In South Korea, cinemas rent the halls to gamers who want to see their digital adventures projected on the screen. For 74 euros, Korean youth can enjoy themselves for two hours by making the daily game of Call of Duty into a cinematographic feast, reports the BBC.
Seated in an almost empty cinema room, Eui Jeong Lee takes fire to her three gamers. The blasts of the war game projected on the white screen reverberate through the theatre from all sides. , “Especially the sound quality is fantastic”, finds the 25-year-old student. ,, The sound of the gun pops is just lifelike! And when something flew directly at me on that big screen I even shouted for a moment,” she continues enthusiastically.

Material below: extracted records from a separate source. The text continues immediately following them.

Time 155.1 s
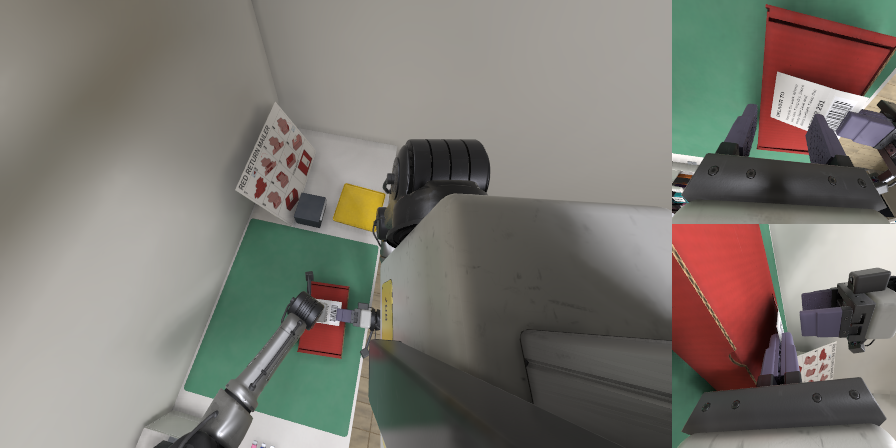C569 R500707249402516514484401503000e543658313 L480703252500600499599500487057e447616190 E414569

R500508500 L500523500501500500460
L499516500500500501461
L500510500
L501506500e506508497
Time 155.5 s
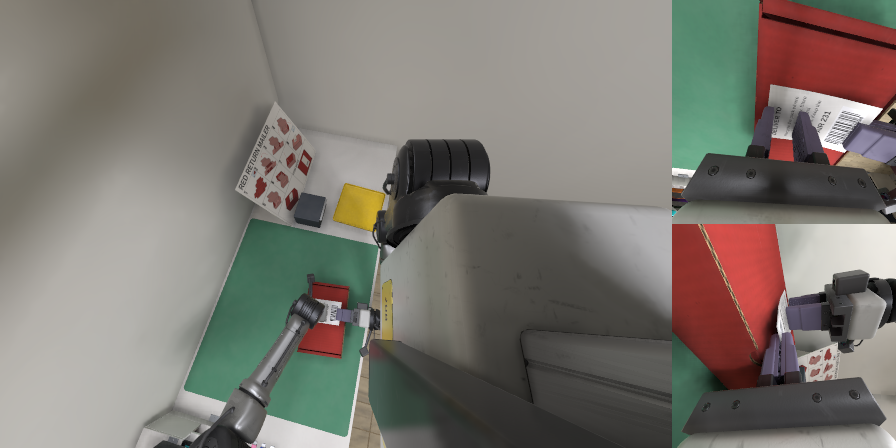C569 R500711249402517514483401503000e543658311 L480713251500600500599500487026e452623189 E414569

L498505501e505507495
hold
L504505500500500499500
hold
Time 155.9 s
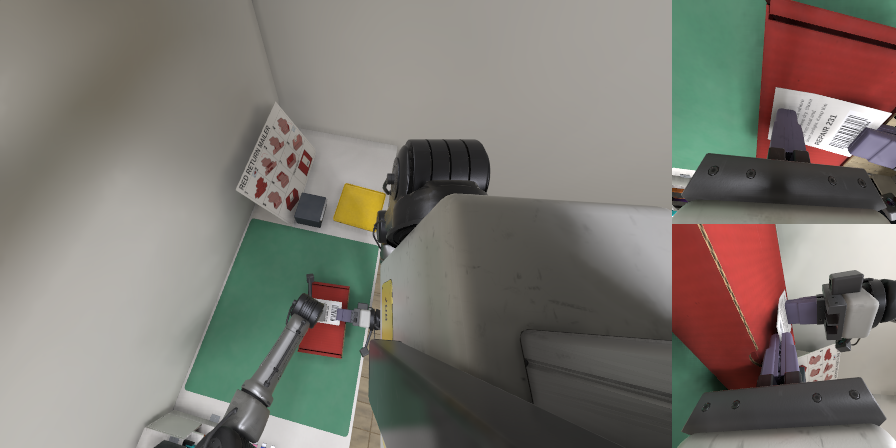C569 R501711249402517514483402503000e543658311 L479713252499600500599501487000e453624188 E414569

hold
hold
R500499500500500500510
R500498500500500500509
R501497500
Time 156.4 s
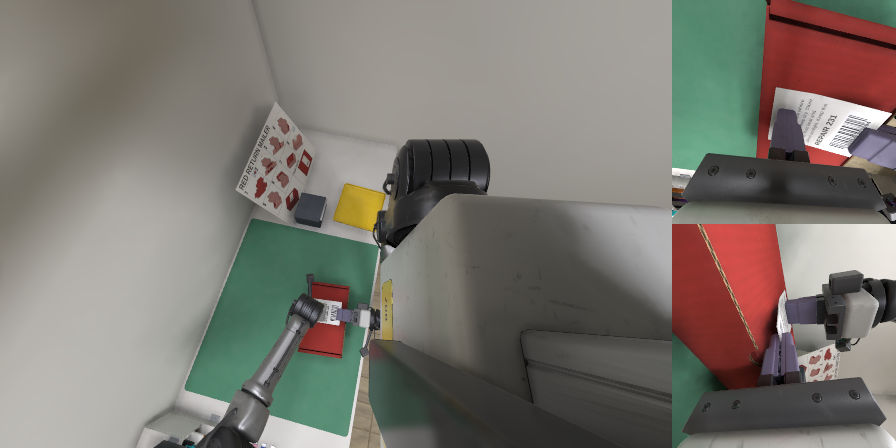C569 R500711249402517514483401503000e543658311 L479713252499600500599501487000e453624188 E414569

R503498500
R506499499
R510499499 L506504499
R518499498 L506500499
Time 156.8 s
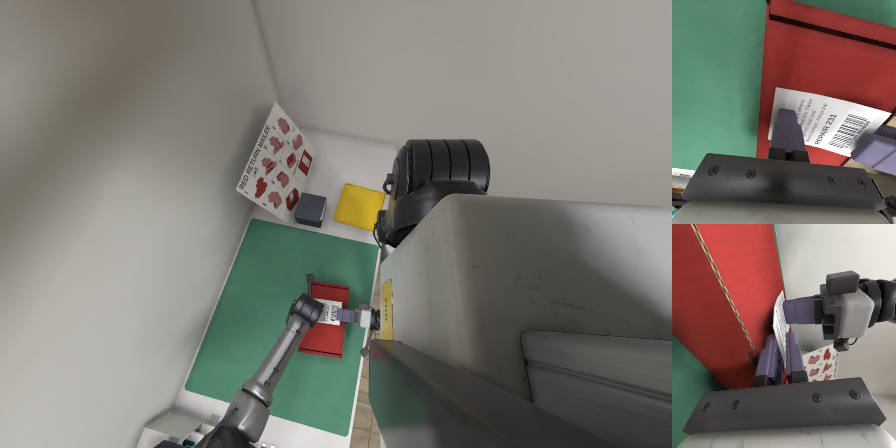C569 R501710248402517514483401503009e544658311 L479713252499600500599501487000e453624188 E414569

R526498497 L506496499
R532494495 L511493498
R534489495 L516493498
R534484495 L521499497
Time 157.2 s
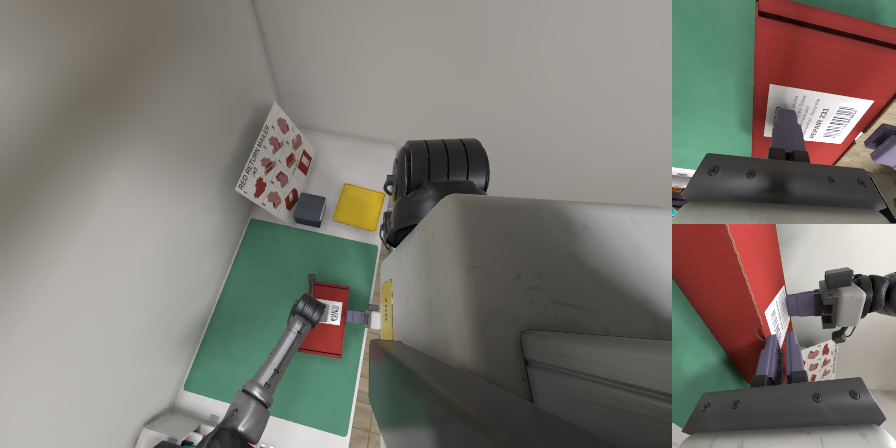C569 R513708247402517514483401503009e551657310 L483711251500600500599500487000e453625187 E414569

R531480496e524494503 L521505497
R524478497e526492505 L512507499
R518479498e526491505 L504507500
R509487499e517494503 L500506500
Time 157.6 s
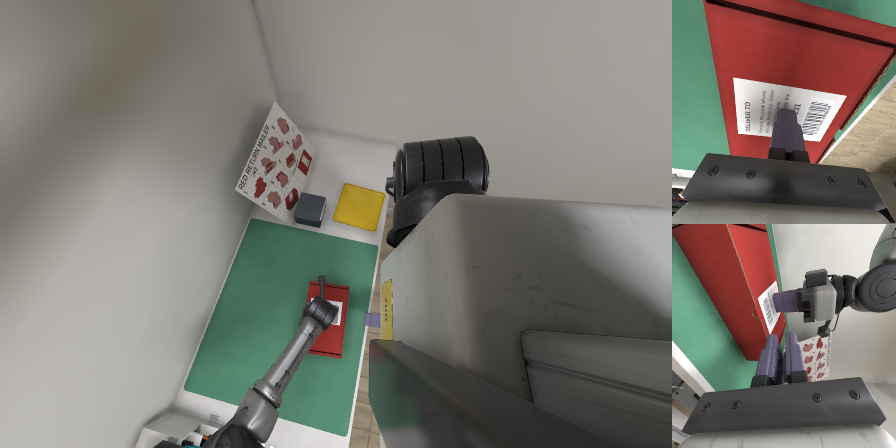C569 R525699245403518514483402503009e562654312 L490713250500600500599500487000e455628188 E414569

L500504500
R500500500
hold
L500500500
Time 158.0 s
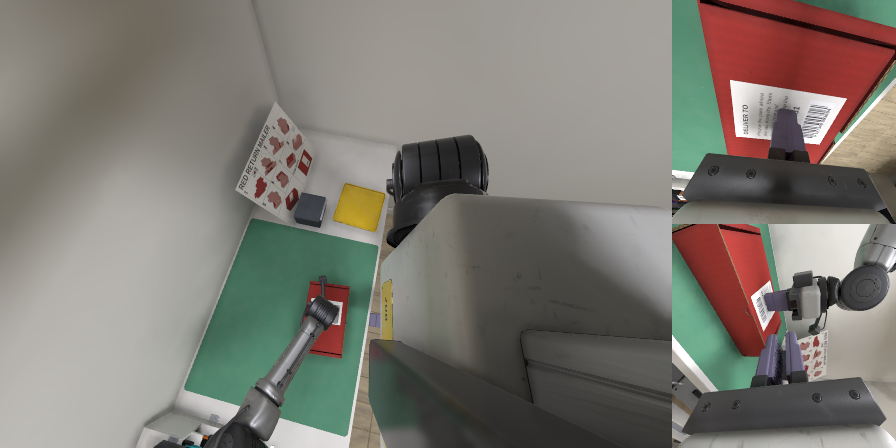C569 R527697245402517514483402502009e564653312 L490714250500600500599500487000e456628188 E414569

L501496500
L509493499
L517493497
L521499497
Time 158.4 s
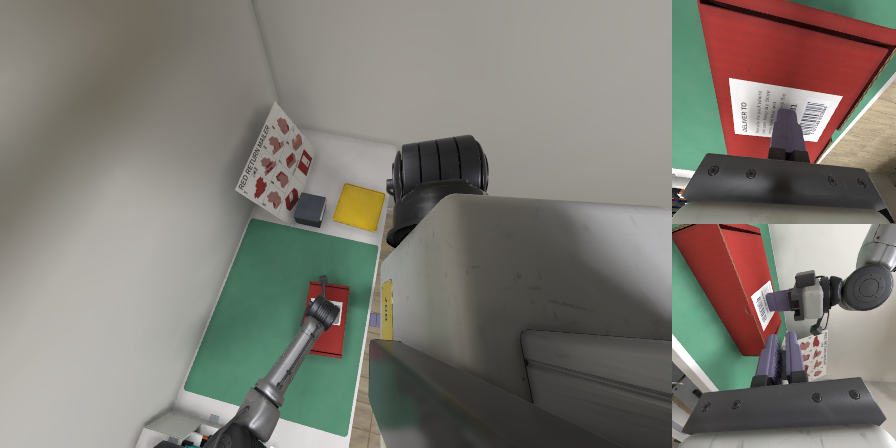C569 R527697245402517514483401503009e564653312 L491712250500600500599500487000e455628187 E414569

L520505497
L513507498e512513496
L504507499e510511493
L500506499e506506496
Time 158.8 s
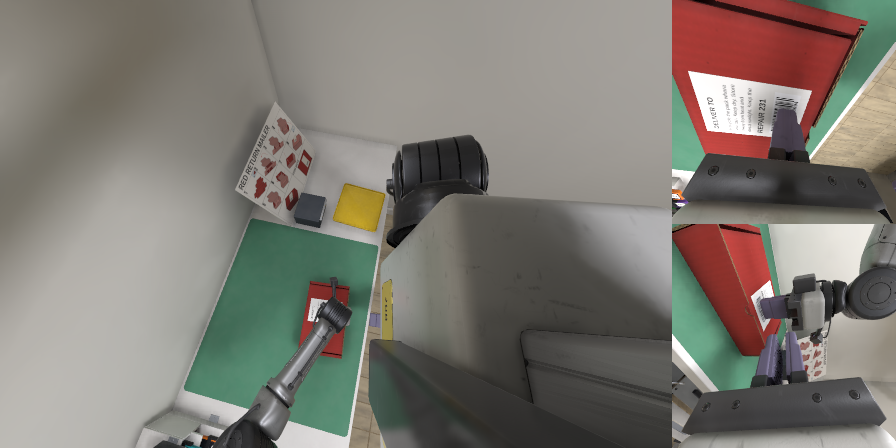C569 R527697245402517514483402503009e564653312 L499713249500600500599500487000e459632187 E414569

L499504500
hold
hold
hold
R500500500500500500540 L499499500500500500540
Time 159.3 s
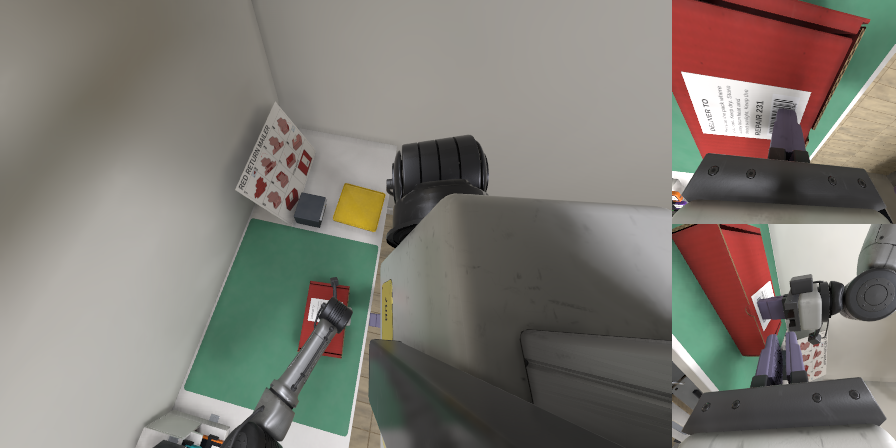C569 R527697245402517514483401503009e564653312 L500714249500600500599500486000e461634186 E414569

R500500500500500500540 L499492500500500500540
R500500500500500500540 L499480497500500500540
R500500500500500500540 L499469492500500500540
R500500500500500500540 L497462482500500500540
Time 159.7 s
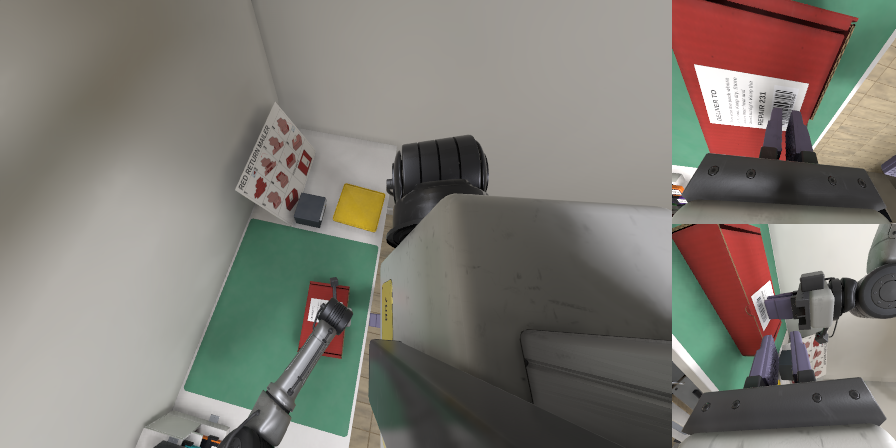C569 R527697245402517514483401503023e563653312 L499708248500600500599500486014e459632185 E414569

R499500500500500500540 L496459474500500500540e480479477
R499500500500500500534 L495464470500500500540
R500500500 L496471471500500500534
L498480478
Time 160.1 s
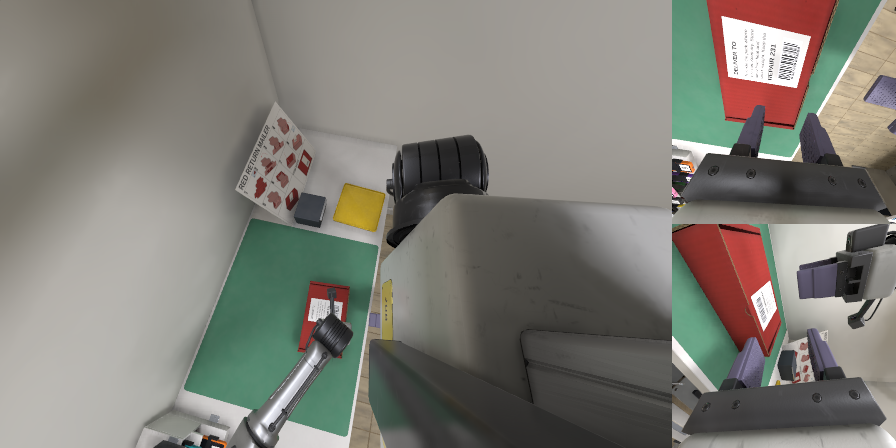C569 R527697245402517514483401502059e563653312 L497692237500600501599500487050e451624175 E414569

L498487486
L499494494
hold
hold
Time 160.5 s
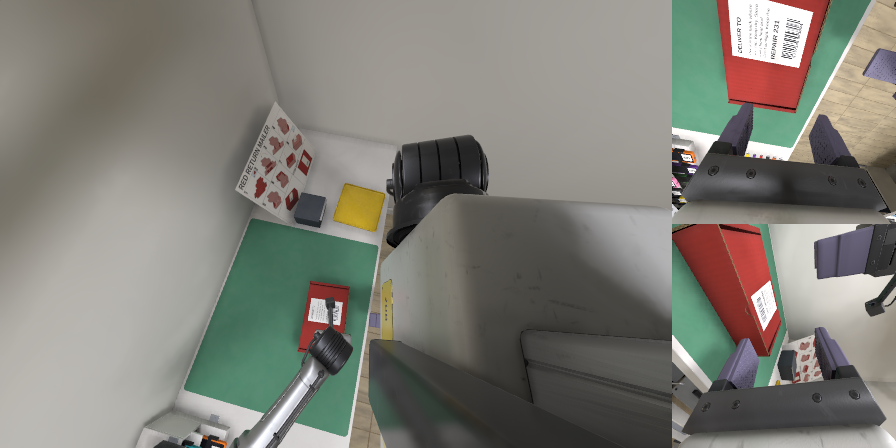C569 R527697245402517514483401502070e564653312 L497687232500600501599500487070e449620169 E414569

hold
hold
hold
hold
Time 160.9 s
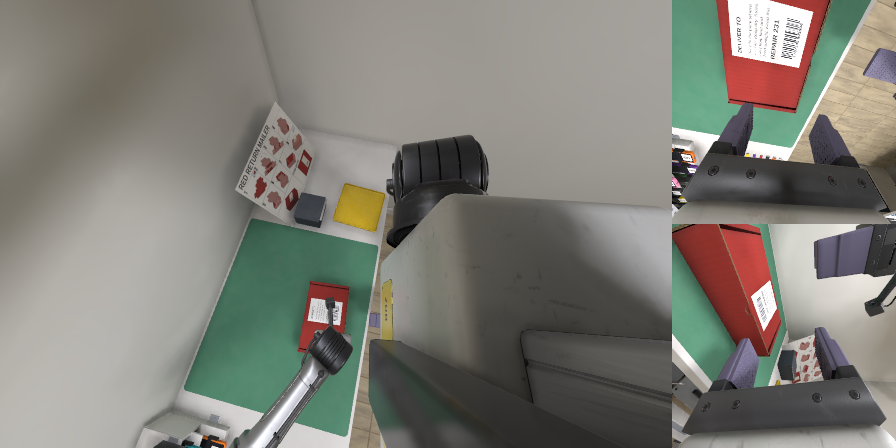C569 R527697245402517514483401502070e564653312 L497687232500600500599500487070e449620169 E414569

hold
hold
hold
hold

Lee and her friends have reserved the screen for two hours at a branch of South Koreas largest cinema chain called CGV. Because of the coronavirus, many cinemas in the Asian country have had to close their doors. The film theatres are only allowed to fill 50 percent of the seats, and there are hardly any films released to prevent people from visiting the cinemas on a massive scale. In order to be able to obtain coronaproof sales in these harsh times, CGV decided to open its doors to the gamers audience.
Before 18.00 hours, a group of up to four people can rent a screen for 74 euros for two hours. Later in the evening the price will be increased to 111 euros. Gamers who use the cinema halls must also bring their own consoles, games and controllers.
The idea came from CGV employee Seung Woo Han, because he thought that games and movies match in many aspects. ,, Both have a narrative element, so if you can watch a movie in the cinema, why not play a game of games?” , he explains his idea to the BBC.
Despite CGV not dragging in as much revenue as in normal times, the gamers provide an extra buffer in the financially difficult pandemic period. Since the game service opened its doors to the public at the beginning of this year, it has been used at least 130 times.